I think places where the police still walk a beat (or other regular outreach over a wide area) and get to know the locals rarely have issues with regular people. But cities don't want to spend that kind of money on these things as they would rather not tax people to pay for it. Yet it's an investment in cities' future; otherwise you wind up with this.
I think you may be underestimating how much cities dedicate their budgets to police spending:
"Mayor Eric Garcetti's 2020-2021 city budget gives police $3.14 billion out of the city's $10.5 billion. That's the single biggest line item, dwarfing, say, emergency management ($6 million) and economic development ($30 million)." (In fact, LAPD is getting pay raises while LA teachers are getting a pay decrease)

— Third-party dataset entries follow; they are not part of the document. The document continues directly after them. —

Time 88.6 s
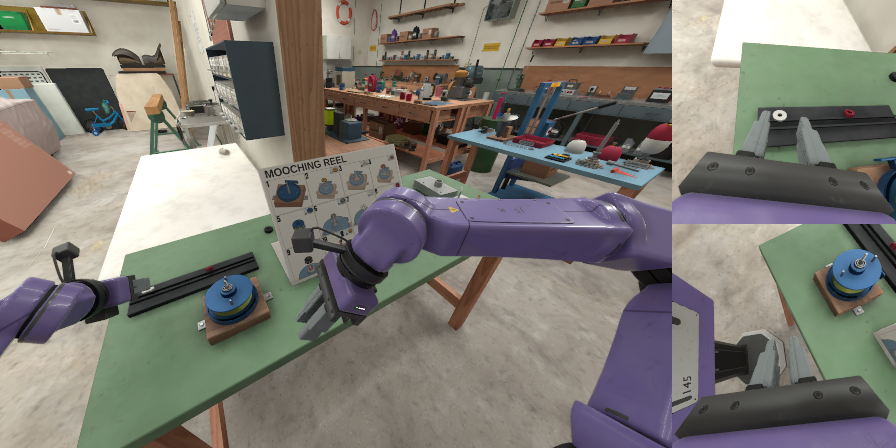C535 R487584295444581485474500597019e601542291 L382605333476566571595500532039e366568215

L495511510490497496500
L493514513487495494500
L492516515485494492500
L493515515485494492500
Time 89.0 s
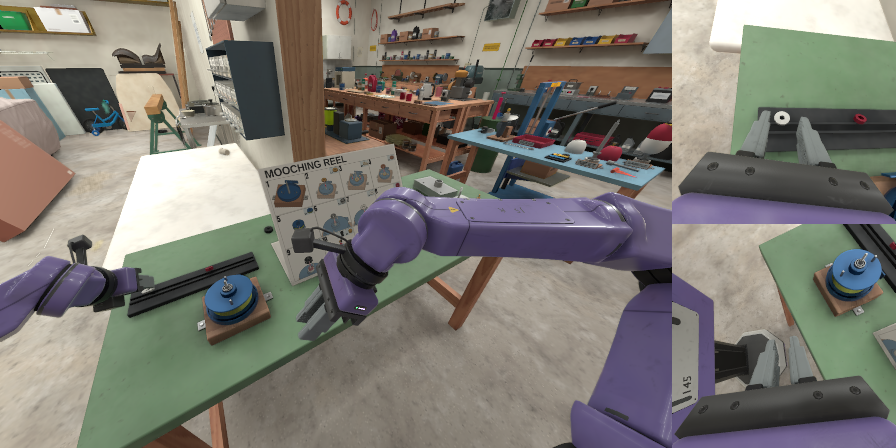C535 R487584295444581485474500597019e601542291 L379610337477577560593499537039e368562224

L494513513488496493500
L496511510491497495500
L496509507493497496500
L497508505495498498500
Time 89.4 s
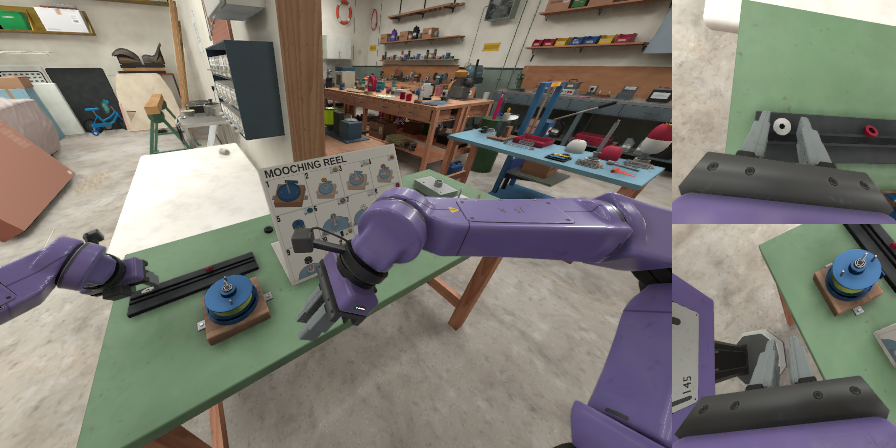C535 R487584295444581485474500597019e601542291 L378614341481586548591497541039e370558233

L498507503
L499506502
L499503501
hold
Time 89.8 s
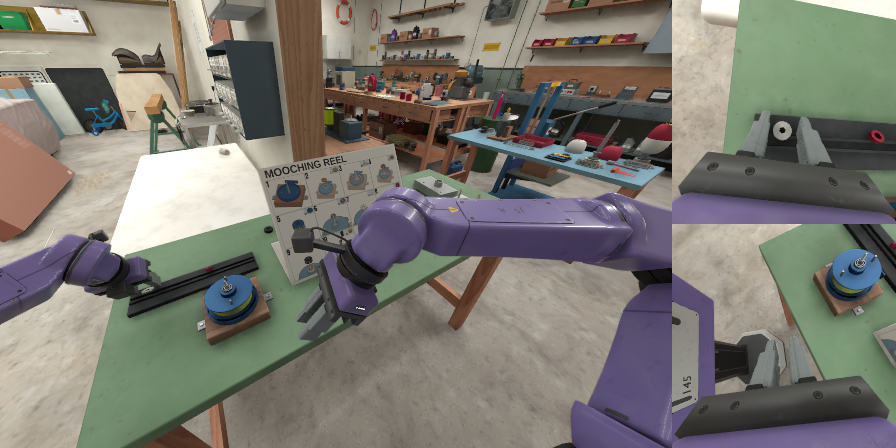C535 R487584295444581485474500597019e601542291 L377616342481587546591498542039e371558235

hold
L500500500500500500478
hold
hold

"New York City spends more on policing than it does on the Departments of Health, Homeless Services, Housing Preservation and Development, and Youth and Community Development combined."
"A whopping 39 percent of Chicago's 2017 budget went to police, and still the department got even more money, peaking in 2020 with a 7 percent increase to nearly $1.8 billion."
Note, this is, to the best of my knowledge, solely police, not even adjacent forces like e.g. fire departments or ambulances.
Regardless, as far as policing goes, NYC's 5 borough/county/city system is _much_ more complicated, which proponents might say justifies their (imo insane) $6 Billion(!) annual budget allocation, but if you compare that to NYC's $34 Billion [1] education budget, it looks a little more reasonable than LA's $3 Billion LAPD budget compared to LAUSD's $7 Billion [2] education budget.